[XML-SIG] Ideas for web/ package

Fred L. Drake, Jr. fdrake@acm.org
Fri, 15 Feb 2002 13:14:59 -0500


Andrew Kuchling writes:
 > As part of the RELAX NG stuff, I've discovered that urlparse() is
 > really lenient in its parsing.  For example, the fragment value is ''
 > if no fragment is supplied, so you can't distinguish between
 > http://www.amk.ca and http://www.amk.ca# .  Unfortunately this can't

It's not clear that the distinction is meaningful in the RFC, as best
as I can recall (it's been a couple of months since I looked at it).

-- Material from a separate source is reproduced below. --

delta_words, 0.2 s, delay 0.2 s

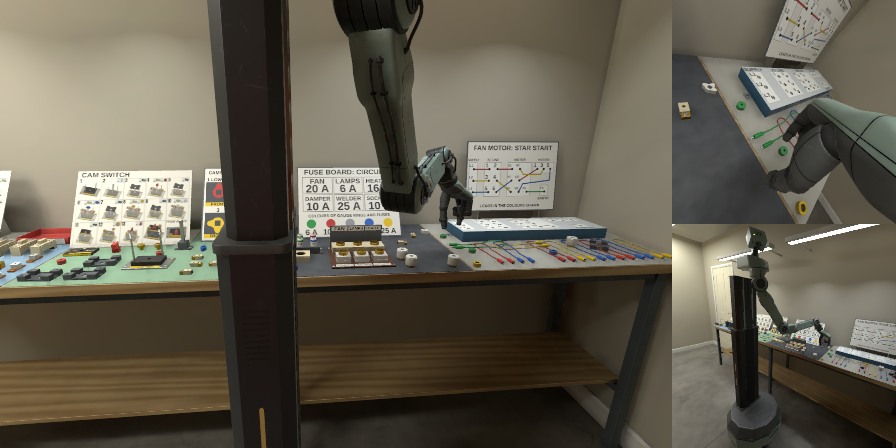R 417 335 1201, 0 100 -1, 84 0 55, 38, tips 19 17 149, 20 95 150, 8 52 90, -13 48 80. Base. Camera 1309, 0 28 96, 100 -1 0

 > really be fixed without changing the API of urlparse() and breaking
 > old code.

That's a big issue.  I added some new functions in Python 2.2
(urlsplit() and urlunsplit()), but they won't address your concern
about fragments.

 > 1) a stricter URL parser, and

You'll have to be more specific about requirements than this!  You're
asking for lexical information about the URL rather than logical
information; I'm not sure that's even come up before.

 > 2) the skeleton of a Web client that
 > handles cookies and caching sensibly (so you could write
 > screen-scraping applications on top of it).

This would be *really* nice to have!


  -Fred

-- 
Fred L. Drake, Jr.  <fdrake at acm.org>
PythonLabs at Zope Corporation